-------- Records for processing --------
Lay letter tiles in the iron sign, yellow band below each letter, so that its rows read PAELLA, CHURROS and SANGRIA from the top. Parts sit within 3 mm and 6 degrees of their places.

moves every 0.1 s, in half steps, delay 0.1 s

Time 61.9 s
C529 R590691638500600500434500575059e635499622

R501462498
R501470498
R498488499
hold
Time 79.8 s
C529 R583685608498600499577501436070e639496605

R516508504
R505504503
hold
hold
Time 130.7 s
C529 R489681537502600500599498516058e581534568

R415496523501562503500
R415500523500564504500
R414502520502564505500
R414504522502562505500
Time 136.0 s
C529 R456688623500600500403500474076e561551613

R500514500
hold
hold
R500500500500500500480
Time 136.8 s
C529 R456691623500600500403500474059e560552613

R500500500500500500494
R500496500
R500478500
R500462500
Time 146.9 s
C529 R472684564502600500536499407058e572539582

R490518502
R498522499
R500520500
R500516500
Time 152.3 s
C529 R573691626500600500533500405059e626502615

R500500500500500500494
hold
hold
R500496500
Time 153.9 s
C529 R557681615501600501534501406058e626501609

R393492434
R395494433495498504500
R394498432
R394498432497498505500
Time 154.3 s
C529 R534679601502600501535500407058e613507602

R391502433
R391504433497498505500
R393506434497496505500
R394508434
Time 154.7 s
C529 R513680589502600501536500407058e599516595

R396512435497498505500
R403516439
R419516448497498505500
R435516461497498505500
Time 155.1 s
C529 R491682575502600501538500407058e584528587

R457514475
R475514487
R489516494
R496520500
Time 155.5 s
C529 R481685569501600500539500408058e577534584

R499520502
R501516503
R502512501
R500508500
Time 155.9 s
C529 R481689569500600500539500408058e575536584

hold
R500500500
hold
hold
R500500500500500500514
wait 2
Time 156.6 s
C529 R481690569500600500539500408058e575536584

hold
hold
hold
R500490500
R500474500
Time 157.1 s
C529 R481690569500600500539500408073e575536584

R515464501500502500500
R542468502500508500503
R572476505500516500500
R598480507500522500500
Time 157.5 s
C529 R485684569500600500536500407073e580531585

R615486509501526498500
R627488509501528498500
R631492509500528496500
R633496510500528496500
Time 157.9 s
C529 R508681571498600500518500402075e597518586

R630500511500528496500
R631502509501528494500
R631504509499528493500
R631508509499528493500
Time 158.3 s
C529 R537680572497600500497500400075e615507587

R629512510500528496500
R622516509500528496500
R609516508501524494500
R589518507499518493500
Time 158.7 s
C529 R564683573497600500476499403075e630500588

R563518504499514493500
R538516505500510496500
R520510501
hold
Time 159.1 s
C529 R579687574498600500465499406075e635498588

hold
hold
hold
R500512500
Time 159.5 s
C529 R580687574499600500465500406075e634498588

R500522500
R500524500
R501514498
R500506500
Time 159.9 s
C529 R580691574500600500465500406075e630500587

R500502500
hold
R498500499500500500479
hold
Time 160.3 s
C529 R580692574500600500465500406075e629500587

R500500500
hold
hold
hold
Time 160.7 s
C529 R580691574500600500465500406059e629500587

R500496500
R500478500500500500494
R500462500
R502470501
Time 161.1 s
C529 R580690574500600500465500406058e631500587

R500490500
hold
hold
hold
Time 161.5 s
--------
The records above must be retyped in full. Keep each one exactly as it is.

Lay letter tiles in the iron sign, yellow band below each letter, so that its rows read PAELLA, CHURROS and SANGRIA from the top. Parts sit within 3 mm and 6 degrees of their places.

moves every 0.1 s, in half steps, delay 0.1 s

Time 61.9 s
C529 R590691638500600500434500575059e635499622

R501462498
R501470498
R498488499
hold
Time 79.8 s
C529 R583685608498600499577501436070e639496605

R516508504
R505504503
hold
hold
Time 130.7 s
C529 R489681537502600500599498516058e581534568

R415496523501562503500
R415500523500564504500
R414502520502564505500
R414504522502562505500
Time 136.0 s
C529 R456688623500600500403500474076e561551613

R500514500
hold
hold
R500500500500500500480
Time 136.8 s
C529 R456691623500600500403500474059e560552613

R500500500500500500494
R500496500
R500478500
R500462500
Time 146.9 s
C529 R472684564502600500536499407058e572539582

R490518502
R498522499
R500520500
R500516500
Time 152.3 s
C529 R573691626500600500533500405059e626502615

R500500500500500500494
hold
hold
R500496500
Time 153.9 s
C529 R557681615501600501534501406058e626501609

R393492434
R395494433495498504500
R394498432
R394498432497498505500
Time 154.3 s
C529 R534679601502600501535500407058e613507602

R391502433
R391504433497498505500
R393506434497496505500
R394508434
Time 154.7 s
C529 R513680589502600501536500407058e599516595

R396512435497498505500
R403516439
R419516448497498505500
R435516461497498505500
Time 155.1 s
C529 R491682575502600501538500407058e584528587

R457514475
R475514487
R489516494
R496520500
Time 155.5 s
C529 R481685569501600500539500408058e577534584

R499520502
R501516503
R502512501
R500508500
Time 155.9 s
C529 R481689569500600500539500408058e575536584

hold
R500500500
hold
hold
R500500500500500500514
wait 2
Time 156.6 s
C529 R481690569500600500539500408058e575536584

hold
hold
hold
R500490500
R500474500
Time 157.1 s
C529 R481690569500600500539500408073e575536584

R515464501500502500500
R542468502500508500503
R572476505500516500500
R598480507500522500500
Time 157.5 s
C529 R485684569500600500536500407073e580531585

R615486509501526498500
R627488509501528498500
R631492509500528496500
R633496510500528496500
Time 157.9 s
C529 R508681571498600500518500402075e597518586

R630500511500528496500
R631502509501528494500
R631504509499528493500
R631508509499528493500
Time 158.3 s
C529 R537680572497600500497500400075e615507587

R629512510500528496500
R622516509500528496500
R609516508501524494500
R589518507499518493500
Time 158.7 s
C529 R564683573497600500476499403075e630500588

R563518504499514493500
R538516505500510496500
R520510501
hold
Time 159.1 s
C529 R579687574498600500465499406075e635498588

hold
hold
hold
R500512500
Time 159.5 s
C529 R580687574499600500465500406075e634498588

R500522500
R500524500
R501514498
R500506500
Time 159.9 s
C529 R580691574500600500465500406075e630500587

R500502500
hold
R498500499500500500479
hold
Time 160.3 s
C529 R580692574500600500465500406075e629500587

R500500500
hold
hold
hold
Time 160.7 s
C529 R580691574500600500465500406059e629500587

R500496500
R500478500500500500494
R500462500
R502470501
Time 161.1 s
C529 R580690574500600500465500406058e631500587

R500490500
hold
hold
hold
Time 161.5 s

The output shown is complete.